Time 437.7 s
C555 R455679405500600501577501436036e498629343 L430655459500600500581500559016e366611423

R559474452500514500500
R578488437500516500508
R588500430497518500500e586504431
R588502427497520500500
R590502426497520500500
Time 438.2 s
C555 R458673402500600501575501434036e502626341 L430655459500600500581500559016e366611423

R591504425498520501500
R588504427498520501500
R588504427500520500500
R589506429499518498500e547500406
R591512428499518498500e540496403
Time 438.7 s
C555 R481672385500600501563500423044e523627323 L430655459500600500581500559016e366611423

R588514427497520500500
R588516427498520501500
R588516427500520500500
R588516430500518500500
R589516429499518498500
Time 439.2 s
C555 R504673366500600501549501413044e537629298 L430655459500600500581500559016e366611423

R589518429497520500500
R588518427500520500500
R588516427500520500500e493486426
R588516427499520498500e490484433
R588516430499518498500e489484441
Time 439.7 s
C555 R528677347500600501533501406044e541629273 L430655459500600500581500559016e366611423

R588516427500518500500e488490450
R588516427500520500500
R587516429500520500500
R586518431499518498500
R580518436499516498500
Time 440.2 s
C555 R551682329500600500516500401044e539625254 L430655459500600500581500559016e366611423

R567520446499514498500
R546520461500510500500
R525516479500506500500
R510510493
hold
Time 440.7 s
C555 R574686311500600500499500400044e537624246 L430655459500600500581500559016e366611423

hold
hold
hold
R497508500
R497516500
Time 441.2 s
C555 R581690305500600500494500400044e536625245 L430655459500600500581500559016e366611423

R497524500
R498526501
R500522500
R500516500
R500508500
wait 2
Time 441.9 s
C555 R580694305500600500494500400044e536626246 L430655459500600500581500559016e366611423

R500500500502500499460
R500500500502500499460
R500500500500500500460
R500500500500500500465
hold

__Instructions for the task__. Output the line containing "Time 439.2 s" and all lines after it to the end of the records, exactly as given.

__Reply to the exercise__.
Time 439.2 s
C555 R504673366500600501549501413044e537629298 L430655459500600500581500559016e366611423

R589518429497520500500
R588518427500520500500
R588516427500520500500e493486426
R588516427499520498500e490484433
R588516430499518498500e489484441
Time 439.7 s
C555 R528677347500600501533501406044e541629273 L430655459500600500581500559016e366611423

R588516427500518500500e488490450
R588516427500520500500
R587516429500520500500
R586518431499518498500
R580518436499516498500
Time 440.2 s
C555 R551682329500600500516500401044e539625254 L430655459500600500581500559016e366611423

R567520446499514498500
R546520461500510500500
R525516479500506500500
R510510493
hold
Time 440.7 s
C555 R574686311500600500499500400044e537624246 L430655459500600500581500559016e366611423

hold
hold
hold
R497508500
R497516500
Time 441.2 s
C555 R581690305500600500494500400044e536625245 L430655459500600500581500559016e366611423

R497524500
R498526501
R500522500
R500516500
R500508500
wait 2
Time 441.9 s
C555 R580694305500600500494500400044e536626246 L430655459500600500581500559016e366611423

R500500500502500499460
R500500500502500499460
R500500500500500500460
R500500500500500500465
hold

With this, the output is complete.